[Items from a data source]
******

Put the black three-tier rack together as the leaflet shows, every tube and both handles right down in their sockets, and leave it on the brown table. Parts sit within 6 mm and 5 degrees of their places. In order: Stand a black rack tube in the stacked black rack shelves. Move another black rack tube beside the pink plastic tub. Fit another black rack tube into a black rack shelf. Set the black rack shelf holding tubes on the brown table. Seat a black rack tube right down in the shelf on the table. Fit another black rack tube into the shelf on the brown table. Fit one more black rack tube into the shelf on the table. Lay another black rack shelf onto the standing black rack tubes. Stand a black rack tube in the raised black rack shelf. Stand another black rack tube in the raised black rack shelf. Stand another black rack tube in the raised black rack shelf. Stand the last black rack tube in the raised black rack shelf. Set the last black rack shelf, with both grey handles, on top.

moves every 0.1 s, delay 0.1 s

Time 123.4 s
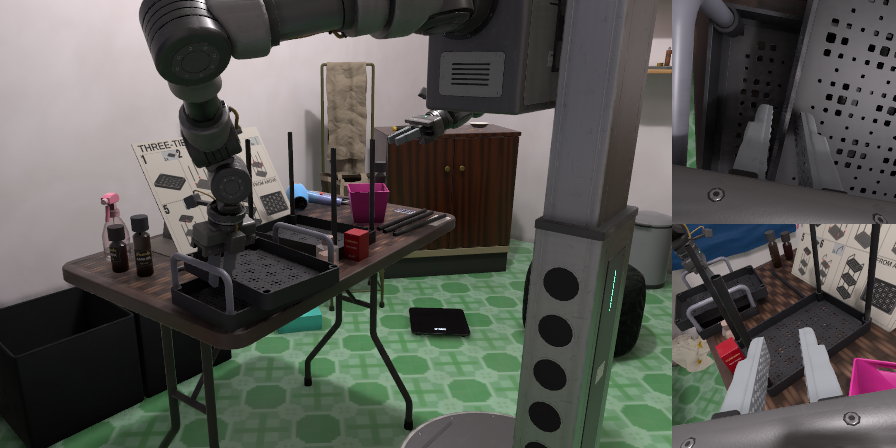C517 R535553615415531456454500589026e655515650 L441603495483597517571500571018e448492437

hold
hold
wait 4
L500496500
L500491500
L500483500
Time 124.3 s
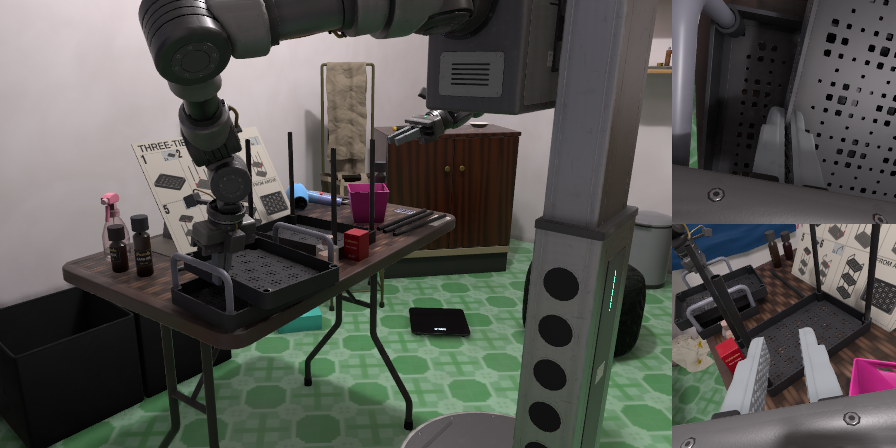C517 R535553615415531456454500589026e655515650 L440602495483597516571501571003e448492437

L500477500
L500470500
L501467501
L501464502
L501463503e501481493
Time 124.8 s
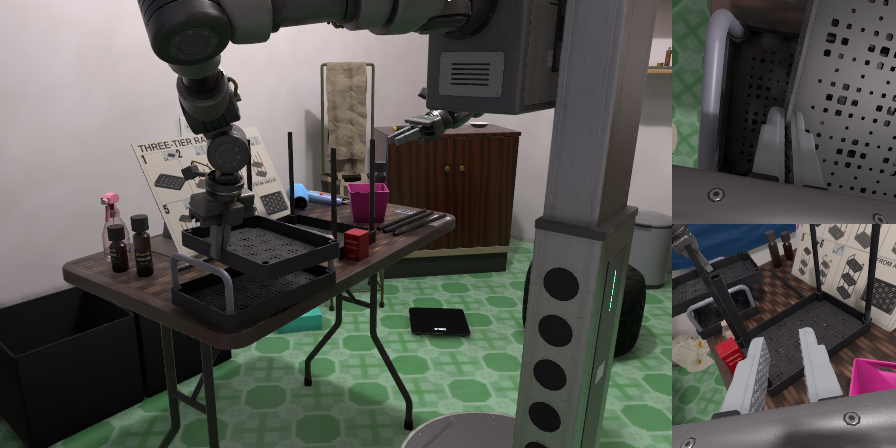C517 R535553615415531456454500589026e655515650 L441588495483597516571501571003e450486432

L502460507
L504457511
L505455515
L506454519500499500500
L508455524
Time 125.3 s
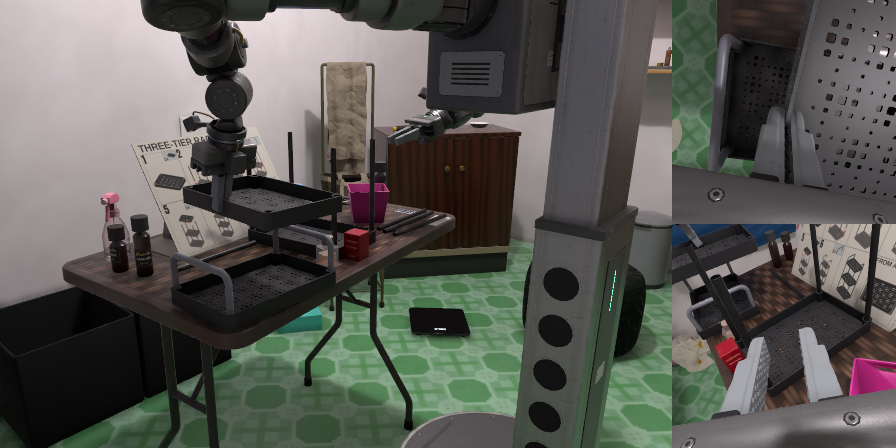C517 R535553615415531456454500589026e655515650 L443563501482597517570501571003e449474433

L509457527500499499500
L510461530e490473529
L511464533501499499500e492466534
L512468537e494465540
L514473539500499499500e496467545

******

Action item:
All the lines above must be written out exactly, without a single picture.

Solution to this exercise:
Put the black three-tier rack together as the leaflet shows, every tube and both handles right down in their sockets, and leave it on the brown table. Parts sit within 6 mm and 5 degrees of their places. In order: Stand a black rack tube in the stacked black rack shelves. Move another black rack tube beside the pink plastic tub. Fit another black rack tube into a black rack shelf. Set the black rack shelf holding tubes on the brown table. Seat a black rack tube right down in the shelf on the table. Fit another black rack tube into the shelf on the brown table. Fit one more black rack tube into the shelf on the table. Lay another black rack shelf onto the standing black rack tubes. Stand a black rack tube in the raised black rack shelf. Stand another black rack tube in the raised black rack shelf. Stand another black rack tube in the raised black rack shelf. Stand the last black rack tube in the raised black rack shelf. Set the last black rack shelf, with both grey handles, on top.

moves every 0.1 s, delay 0.1 s

Time 123.4 s
C517 R535553615415531456454500589026e655515650 L441603495483597517571500571018e448492437

hold
hold
wait 4
L500496500
L500491500
L500483500
Time 124.3 s
C517 R535553615415531456454500589026e655515650 L440602495483597516571501571003e448492437

L500477500
L500470500
L501467501
L501464502
L501463503e501481493
Time 124.8 s
C517 R535553615415531456454500589026e655515650 L441588495483597516571501571003e450486432

L502460507
L504457511
L505455515
L506454519500499500500
L508455524
Time 125.3 s
C517 R535553615415531456454500589026e655515650 L443563501482597517570501571003e449474433

L509457527500499499500
L510461530e490473529
L511464533501499499500e492466534
L512468537e494465540
L514473539500499499500e496467545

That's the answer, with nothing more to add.